A note on pure connection formalism for unimodular gravity and its possible generalisations

TL;DR

This paper explores the pure connection formalism for Henneaux-Teitelboim unimodular gravity, deriving a pure connection action and demonstrating its inclusion in a broader class of gauge theories with two degrees of freedom.

Contribution

It derives the pure connection action for Henneaux-Teitelboim unimodular gravity and shows its relation to a wider class of gauge theories with broken diffeomorphism invariance.

Findings

Derived the pure connection action from Plebanski formulation.

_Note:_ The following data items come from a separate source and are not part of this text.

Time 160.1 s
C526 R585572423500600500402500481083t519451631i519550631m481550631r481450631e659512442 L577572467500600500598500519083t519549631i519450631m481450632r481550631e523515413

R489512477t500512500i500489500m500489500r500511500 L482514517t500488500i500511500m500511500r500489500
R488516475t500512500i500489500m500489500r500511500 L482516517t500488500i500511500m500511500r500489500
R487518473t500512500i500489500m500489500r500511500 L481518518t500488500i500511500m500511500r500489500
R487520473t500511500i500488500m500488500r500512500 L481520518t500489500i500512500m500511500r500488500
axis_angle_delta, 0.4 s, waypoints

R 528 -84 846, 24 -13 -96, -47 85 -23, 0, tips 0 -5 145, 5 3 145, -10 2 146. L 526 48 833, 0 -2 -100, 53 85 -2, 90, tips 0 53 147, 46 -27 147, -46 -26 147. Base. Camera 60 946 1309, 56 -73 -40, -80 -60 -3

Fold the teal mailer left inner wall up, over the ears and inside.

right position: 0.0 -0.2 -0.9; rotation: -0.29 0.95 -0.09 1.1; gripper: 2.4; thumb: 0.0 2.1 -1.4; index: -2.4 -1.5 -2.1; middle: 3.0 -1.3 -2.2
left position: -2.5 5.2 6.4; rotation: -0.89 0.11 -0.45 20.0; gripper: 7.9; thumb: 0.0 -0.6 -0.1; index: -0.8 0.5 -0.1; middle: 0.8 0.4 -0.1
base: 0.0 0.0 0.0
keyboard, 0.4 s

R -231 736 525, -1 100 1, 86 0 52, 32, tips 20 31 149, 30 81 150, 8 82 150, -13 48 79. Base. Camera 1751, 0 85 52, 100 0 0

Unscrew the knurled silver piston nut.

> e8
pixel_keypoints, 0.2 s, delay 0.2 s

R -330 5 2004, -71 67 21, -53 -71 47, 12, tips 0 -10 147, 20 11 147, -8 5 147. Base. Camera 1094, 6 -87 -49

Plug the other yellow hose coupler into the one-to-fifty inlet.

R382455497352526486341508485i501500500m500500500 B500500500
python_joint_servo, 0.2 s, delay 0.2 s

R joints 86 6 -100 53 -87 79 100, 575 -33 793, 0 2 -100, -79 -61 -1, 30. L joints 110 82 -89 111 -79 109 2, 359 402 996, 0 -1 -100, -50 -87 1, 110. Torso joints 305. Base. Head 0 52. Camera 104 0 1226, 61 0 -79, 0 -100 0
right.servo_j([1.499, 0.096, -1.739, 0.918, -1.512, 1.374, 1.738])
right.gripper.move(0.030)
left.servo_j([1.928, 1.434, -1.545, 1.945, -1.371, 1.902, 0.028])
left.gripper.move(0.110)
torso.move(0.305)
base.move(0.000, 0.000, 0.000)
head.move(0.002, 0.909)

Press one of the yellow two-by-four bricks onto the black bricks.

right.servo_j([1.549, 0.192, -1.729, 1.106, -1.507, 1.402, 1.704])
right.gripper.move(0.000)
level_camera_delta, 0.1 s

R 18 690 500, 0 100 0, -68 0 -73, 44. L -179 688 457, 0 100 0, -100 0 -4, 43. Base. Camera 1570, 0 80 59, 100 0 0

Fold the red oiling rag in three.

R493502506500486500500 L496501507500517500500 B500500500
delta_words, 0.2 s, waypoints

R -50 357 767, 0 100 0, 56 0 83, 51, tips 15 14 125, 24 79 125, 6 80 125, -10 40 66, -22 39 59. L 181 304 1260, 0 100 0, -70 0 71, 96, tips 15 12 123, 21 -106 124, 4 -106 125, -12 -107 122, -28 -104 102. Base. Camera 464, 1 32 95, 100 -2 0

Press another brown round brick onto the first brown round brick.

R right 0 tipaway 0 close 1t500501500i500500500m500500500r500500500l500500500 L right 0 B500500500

Included Henneaux-Teitelboim UG in a broader class of theories.

Propagates two complex degrees of freedom.

Abstract

In this note, we consider the Henneaux-Teitelboim version of Unimodular Gravity (UG) and its deformations in the form of gauge theories with spontaneously broken diffeomorphism invariance. Actions defining such theories depends on the curvature of an $SO(3,\mathbb{C})$ gauge connection and the field strength of a (real) 3-form (or equivalently its dual vector density). We obtain the pure connection action of the theory from the corresponding Plebanski action by integrating out auxiliary fields. Then we show that the Henneaux-Teitelboim form of UG can be included in a wider class of theories which propagate two (complex) degrees of freedom.